200, 400 and 100 watt HPS Urban Practicals at Luminys Systems
200, 400 and 100 watt HPS Urban Practicals at Luminys Systems

“Need for Speed”

My next film has a ton of night street racing and I knew I would need to call on Luminys Systems again to build more lights. I wanted to take the ones we built and make them a little better, more focused, more compact.
 
The design of MH 800 watt fixture at Luminys Systems
The design of MH 800 watt fixture at Luminys Systems
The way the lights work is that they are all color coordinated with plugs and Pelican cases that house the ballasts. You buy the lights from Home Depot. The ballasts are in the head, so it makes them very heavy and hard to grab, hard to use, and hard to focus. So what David and his engineering team did was to take the ballast out of the head and put it into a waterproof Pelican case. Then from there, they add a 50 foot head extension, which connects to the light source. The light source is put in a lightweight aluminum reflector that pushes the light out in an open face spread.
All the ballasts and connectors are color coded so that you cannot plug a 1000 watt HPS ballast into a 400 watt HPS light.
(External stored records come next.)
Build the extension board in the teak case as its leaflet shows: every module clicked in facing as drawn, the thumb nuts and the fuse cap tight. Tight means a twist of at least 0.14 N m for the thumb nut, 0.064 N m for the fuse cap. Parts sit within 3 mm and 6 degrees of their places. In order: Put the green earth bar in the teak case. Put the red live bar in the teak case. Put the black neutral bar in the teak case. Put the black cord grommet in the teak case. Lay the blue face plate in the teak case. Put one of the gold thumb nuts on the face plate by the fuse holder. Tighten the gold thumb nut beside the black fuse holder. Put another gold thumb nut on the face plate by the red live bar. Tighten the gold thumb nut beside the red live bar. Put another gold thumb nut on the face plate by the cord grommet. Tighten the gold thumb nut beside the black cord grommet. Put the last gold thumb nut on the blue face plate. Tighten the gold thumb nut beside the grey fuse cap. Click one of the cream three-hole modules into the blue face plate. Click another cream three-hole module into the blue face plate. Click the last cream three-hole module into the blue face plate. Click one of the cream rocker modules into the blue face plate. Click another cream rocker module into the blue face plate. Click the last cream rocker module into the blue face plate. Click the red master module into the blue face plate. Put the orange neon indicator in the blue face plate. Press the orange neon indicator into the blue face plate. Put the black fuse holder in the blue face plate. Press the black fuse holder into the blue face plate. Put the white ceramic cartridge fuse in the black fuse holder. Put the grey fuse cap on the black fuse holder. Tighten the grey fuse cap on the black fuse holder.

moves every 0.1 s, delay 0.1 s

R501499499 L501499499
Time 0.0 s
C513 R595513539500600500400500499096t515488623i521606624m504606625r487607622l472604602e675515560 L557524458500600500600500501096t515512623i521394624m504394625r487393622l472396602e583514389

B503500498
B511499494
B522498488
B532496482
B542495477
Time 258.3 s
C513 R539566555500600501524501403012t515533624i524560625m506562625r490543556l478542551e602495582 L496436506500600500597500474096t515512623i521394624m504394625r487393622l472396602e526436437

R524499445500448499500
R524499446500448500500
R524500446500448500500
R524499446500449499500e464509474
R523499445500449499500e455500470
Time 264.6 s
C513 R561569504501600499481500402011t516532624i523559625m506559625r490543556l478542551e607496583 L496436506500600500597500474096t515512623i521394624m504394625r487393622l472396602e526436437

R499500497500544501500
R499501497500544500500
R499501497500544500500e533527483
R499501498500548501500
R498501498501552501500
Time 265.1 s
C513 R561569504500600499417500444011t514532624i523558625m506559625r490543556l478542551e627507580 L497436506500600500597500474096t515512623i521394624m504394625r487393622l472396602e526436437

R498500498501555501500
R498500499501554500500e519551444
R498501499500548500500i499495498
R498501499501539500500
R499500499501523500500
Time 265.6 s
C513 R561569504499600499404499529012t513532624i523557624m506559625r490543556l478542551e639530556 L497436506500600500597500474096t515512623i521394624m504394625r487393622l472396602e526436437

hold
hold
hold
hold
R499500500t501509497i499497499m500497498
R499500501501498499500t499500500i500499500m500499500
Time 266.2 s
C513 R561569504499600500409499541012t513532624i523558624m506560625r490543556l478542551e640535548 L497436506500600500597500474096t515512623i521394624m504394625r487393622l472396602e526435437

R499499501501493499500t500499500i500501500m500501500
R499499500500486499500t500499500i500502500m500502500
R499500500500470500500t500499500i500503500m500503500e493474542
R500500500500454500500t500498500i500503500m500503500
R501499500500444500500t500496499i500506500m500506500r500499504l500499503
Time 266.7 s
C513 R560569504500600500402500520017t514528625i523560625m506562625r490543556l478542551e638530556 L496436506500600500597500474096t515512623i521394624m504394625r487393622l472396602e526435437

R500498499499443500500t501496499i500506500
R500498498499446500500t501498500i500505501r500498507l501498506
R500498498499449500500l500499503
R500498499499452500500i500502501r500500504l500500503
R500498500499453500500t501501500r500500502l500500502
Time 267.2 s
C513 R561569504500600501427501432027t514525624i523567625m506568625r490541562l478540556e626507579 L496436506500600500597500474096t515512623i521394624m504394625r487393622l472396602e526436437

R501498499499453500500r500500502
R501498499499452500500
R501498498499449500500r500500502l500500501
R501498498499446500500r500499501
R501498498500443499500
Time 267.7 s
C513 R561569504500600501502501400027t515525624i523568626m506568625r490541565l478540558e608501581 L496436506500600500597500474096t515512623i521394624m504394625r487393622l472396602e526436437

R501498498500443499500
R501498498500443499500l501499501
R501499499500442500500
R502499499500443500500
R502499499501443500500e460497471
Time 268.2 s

Dummy proofed!!! HA HA!!!
 
Color coded labeling system for the lights and ballasts
Color coded labeling system for the lights and ballasts

 

“Keep it Light”

What makes these lights so powerful is not just their incredible color temp and design, but the fact that they absolutely weigh nothing. They are all made out of lightweight aluminum that also acts as the reflector. So you can mount them with gafferʼs tape if you have to and I have. I photograph them all the time, never hide. They are practical and give you the punch required with little power consumption.